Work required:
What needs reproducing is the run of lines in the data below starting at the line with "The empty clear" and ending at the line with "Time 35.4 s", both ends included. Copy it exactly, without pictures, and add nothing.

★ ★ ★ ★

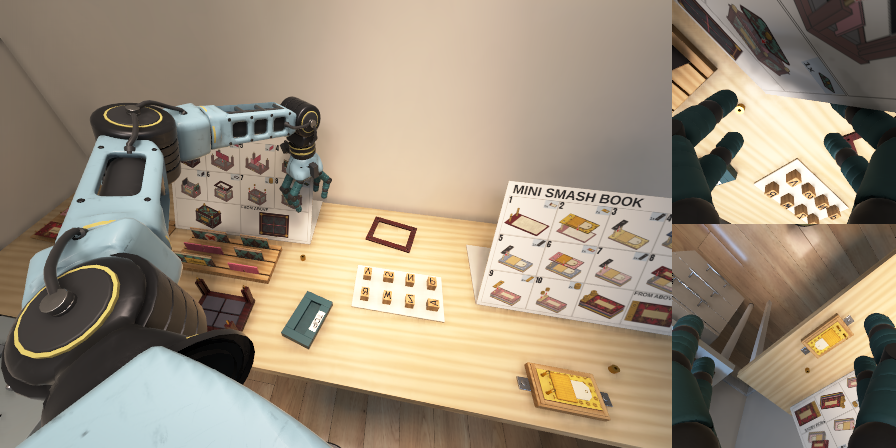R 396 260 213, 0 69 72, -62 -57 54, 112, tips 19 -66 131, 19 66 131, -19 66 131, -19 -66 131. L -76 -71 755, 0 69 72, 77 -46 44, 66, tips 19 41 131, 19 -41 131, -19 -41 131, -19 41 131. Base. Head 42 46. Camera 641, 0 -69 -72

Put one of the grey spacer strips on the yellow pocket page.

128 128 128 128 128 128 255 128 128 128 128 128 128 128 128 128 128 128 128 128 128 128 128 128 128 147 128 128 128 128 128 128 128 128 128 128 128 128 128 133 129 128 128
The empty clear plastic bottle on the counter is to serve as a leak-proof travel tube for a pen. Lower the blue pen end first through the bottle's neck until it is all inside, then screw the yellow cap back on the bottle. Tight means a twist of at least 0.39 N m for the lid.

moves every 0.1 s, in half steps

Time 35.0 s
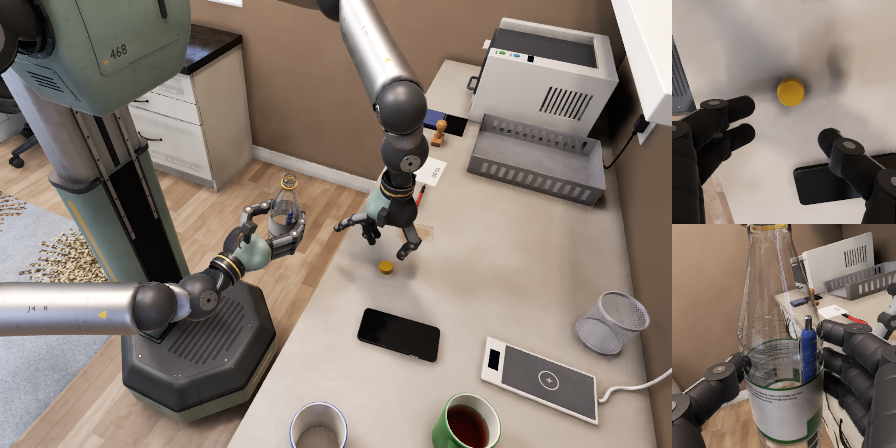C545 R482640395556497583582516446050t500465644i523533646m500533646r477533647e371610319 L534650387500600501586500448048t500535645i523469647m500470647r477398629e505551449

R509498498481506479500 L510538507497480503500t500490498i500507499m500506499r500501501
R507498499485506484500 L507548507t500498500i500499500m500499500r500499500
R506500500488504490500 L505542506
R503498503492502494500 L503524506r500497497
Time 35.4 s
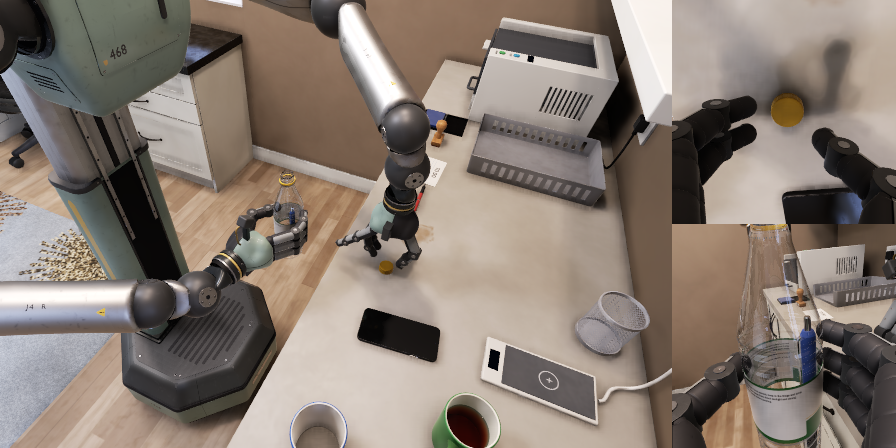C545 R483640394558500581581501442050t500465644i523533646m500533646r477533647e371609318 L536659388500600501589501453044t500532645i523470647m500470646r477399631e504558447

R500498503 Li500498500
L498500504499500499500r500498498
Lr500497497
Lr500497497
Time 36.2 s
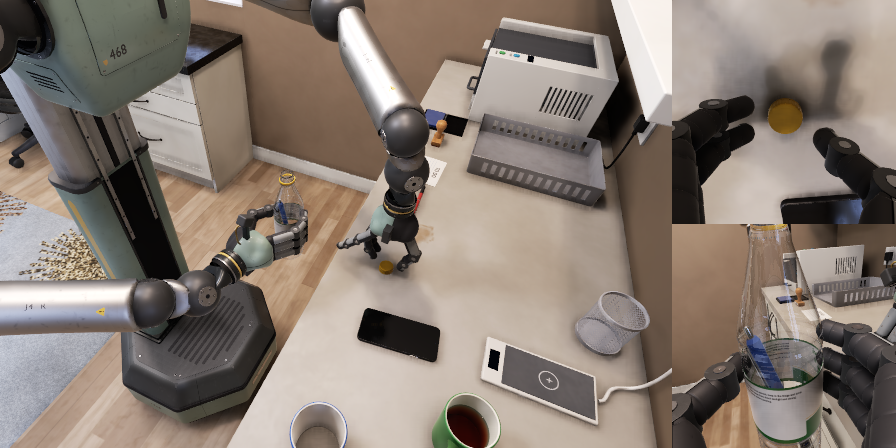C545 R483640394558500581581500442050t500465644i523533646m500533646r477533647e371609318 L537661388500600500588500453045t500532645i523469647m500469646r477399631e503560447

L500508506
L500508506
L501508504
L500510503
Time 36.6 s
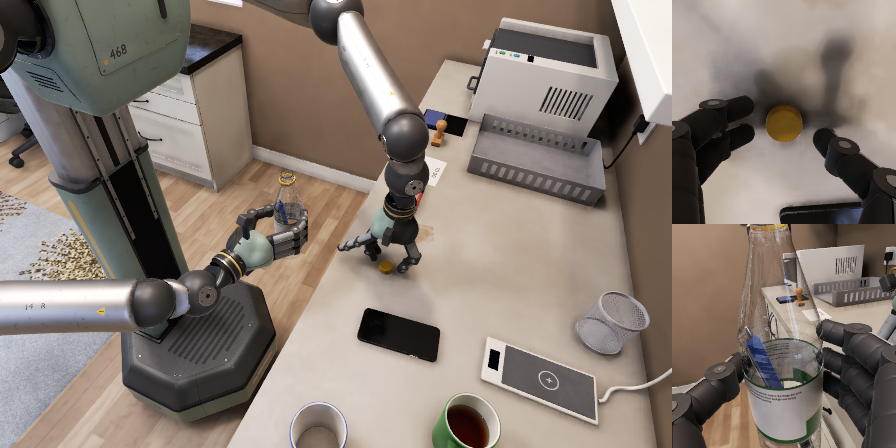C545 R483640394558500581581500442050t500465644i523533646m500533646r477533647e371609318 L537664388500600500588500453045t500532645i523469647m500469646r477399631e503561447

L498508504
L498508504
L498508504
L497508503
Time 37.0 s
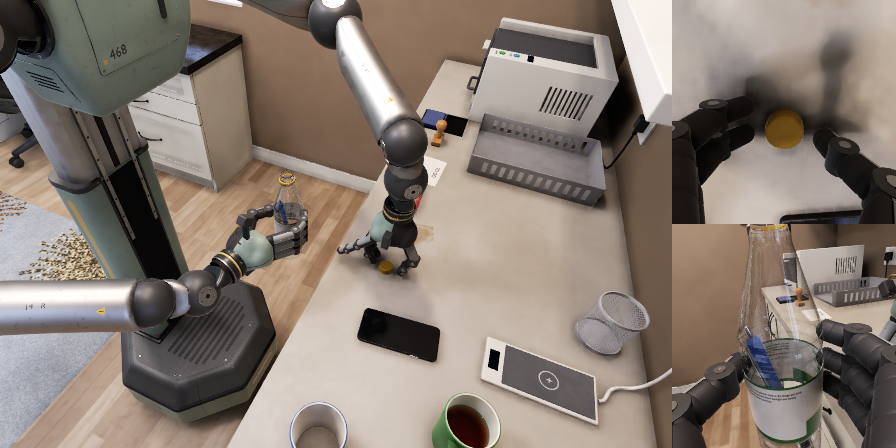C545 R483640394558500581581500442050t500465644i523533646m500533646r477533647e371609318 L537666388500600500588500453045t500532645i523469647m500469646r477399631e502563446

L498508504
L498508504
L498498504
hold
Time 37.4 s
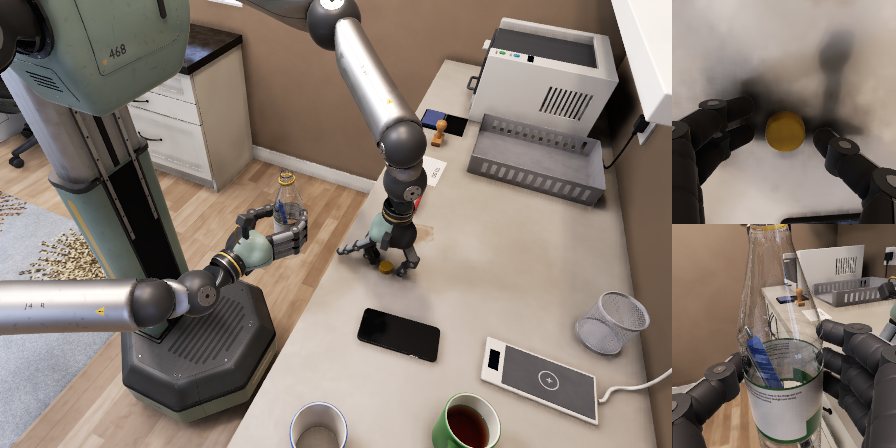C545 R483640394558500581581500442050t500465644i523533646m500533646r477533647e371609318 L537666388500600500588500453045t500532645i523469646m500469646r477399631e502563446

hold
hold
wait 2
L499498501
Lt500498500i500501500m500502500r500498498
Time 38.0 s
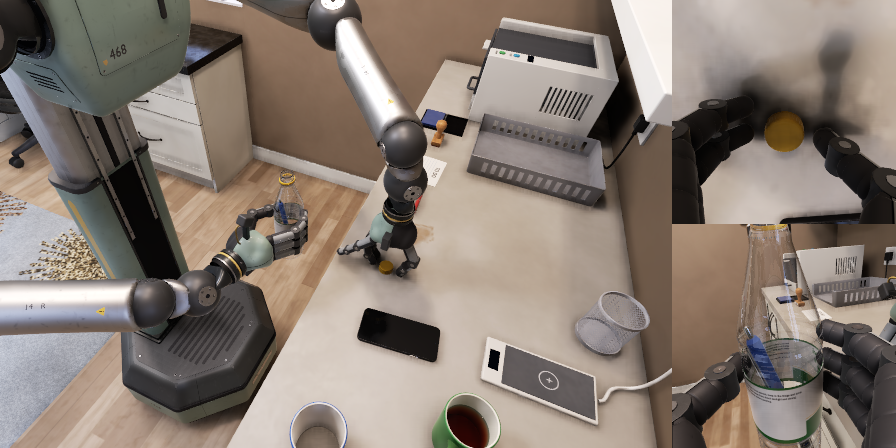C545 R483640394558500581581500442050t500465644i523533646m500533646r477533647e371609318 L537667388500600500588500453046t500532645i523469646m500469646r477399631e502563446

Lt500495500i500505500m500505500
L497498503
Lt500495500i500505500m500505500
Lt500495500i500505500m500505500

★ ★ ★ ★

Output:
The empty clear plastic bottle on the counter is to serve as a leak-proof travel tube for a pen. Lower the blue pen end first through the bottle's neck until it is all inside, then screw the yellow cap back on the bottle. Tight means a twist of at least 0.39 N m for the lid.

moves every 0.1 s, in half steps

Time 35.0 s
C545 R482640395556497583582516446050t500465644i523533646m500533646r477533647e371610319 L534650387500600501586500448048t500535645i523469647m500470647r477398629e505551449

R509498498481506479500 L510538507497480503500t500490498i500507499m500506499r500501501
R507498499485506484500 L507548507t500498500i500499500m500499500r500499500
R506500500488504490500 L505542506
R503498503492502494500 L503524506r500497497
Time 35.4 s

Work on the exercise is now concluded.